# matrix products

• Jul 7th 2007, 07:39 AM
CT_Math
matrix products
How would I find a 2x2 matrix to multiply another 2x2 matrix by to get zero if that matrix is not the zero matrix? Specifically I have
[1 2]
[3 4] times B = 0
• Jul 7th 2007, 07:50 AM
Jhevon
Quote:

Originally Posted by CT_Math
How would I find a 2x2 matrix to multiply another 2x2 matrix by to get zero if that matrix is not the zero matrix? Specifically I have
[1 2]
[3 4] times B = 0

Let the unknown matrix be $B = \left(\begin{array}{cc}a&b\\c&d\end{array}\right)$

We want:

$\left(\begin{array}{cc}1&2\\3&4\end{array}\right) \left(\begin{array}{cc}a&b\\c&d\end{array}\right) = \left(\begin{array}{cc}0&0\\0&0\end{array}\right)$

$\Rightarrow \left(\begin{array}{cc} a + 2c & b + 2d \\ 3a + 4c & 3b + 4d \end{array}\right) = \left(\begin{array}{cc}0&0\\0&0\end{array}\right)$

Thus we need the solution to the systems:

$a + 2c = 0$ ..............(1)
$3a + 4c = 0$ ..............(2)

and

$b + 2d = 0$ ....................(1)
$3b + 4d = 0$ ...................(2)

Can you take it from here?

(That's the systematic way to do it, but really, as with numbers, multiplying any number by zero gives zero, so too with matrices: any matrix times the zero matrix gives the zero matrix, you will find that the solution to the above systems is a = b = c = d = 0)
• Jul 7th 2007, 09:17 AM
red_dog
Let $\displaystyle A=\left(\begin{array}{cc}1 & 2\\3 & 4\end{array}\right)$. We have $\det A=-2$, so $A$ is invertible. Then multiplying both members at left with $A^{-1}$, we have
$A^{-1}(AB)=A^{-1}O_2\Leftrightarrow (A^{-1}A)B=O_2\Leftrightarrow I_2B=O_2\Leftrightarrow B=O_2$
• Jul 7th 2007, 09:18 AM
Jhevon
Quote:

Originally Posted by red_dog
Let $\displaystyle A=\left(\begin{array}{cc}1 & 2\\3 & 4\end{array}\right)$. We have $\det A=-2$, so $A$ is invertible.

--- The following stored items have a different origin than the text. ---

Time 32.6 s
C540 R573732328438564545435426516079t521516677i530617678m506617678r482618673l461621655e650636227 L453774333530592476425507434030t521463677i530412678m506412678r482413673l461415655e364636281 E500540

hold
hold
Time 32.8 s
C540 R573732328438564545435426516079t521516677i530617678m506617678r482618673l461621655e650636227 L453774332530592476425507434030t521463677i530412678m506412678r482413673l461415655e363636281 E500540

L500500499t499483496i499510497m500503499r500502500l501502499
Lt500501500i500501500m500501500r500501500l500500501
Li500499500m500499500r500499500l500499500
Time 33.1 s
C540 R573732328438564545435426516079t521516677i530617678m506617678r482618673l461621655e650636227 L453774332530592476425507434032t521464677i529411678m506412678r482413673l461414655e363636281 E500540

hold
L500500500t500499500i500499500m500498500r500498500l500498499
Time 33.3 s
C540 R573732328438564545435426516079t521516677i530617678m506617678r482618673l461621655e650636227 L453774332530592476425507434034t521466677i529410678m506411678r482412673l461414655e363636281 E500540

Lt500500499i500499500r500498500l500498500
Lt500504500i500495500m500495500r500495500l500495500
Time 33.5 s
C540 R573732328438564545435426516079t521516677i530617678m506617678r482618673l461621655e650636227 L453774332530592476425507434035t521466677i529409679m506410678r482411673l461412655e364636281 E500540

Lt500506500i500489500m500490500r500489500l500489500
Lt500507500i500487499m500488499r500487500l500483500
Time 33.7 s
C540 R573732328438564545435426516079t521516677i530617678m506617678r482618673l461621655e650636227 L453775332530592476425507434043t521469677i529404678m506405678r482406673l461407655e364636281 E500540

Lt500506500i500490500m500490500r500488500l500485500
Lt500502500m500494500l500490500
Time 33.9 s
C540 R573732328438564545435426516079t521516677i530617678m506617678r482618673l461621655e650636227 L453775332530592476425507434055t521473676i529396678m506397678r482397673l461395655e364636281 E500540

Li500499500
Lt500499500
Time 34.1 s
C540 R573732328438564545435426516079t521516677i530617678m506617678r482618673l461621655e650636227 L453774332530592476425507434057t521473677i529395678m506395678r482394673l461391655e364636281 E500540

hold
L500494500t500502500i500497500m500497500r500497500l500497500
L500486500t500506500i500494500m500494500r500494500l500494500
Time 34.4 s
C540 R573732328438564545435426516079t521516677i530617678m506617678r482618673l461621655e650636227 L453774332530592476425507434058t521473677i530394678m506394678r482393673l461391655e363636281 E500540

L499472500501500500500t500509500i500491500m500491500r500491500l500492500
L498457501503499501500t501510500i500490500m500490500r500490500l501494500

Then multiplying both members at left with $A^{-1}$, we have
$A^{-1}(AB)=A^{-1}O_2\Leftrightarrow (A^{-1}A)B=O_2\Leftrightarrow I_2B=O_2\Leftrightarrow B=O_2$

that's a very elegant way to do it. i like it! my way was more brute-force-follow-your-nose
• Jul 7th 2007, 03:11 PM
topsquark
Quote:

Originally Posted by Jhevon
(That's the systematic way to do it, but really, as with numbers, multiplying any number by zero gives zero, so too with matrices: any matrix times the zero matrix gives the zero matrix, you will find that the solution to the above systems is a = b = c = d = 0)

However beware!
$\left ( \begin{array}{cc} 1 & 1 \\ 1 & 1 \end{array} \right ) \cdot \left ( \begin{array}{cc} 1 & -2 \\ -1 & 2 \end{array} \right ) = \left ( \begin{array}{cc} 0 & 0 \\ 0 & 0 \end{array} \right )$

(This is due to red_dog's condition $\text{det}A \neq 0$, which is violated here.)

-Dan
• Jul 7th 2007, 03:30 PM
Jhevon
Quote:

Originally Posted by topsquark
However beware!
$\left ( \begin{array}{cc} 1 & 1 \\ 1 & 1 \end{array} \right ) \cdot \left ( \begin{array}{cc} 1 & -2 \\ -1 & 2 \end{array} \right ) = \left ( \begin{array}{cc} 0 & 0 \\ 0 & 0 \end{array} \right )$

(This is due to red_dog's condition $\text{det}A \neq 0$, which is violated here.)

-Dan

Yeah, we can create a more general formula to find such matrices when the determinant is zero
• Jul 7th 2007, 05:21 PM
topsquark
Quote:

Originally Posted by Jhevon
Yeah, we can create a more general formula to find such matrices when the determinant is zero

Which pretty much can only be done by the method that you posted. ;)

-Dan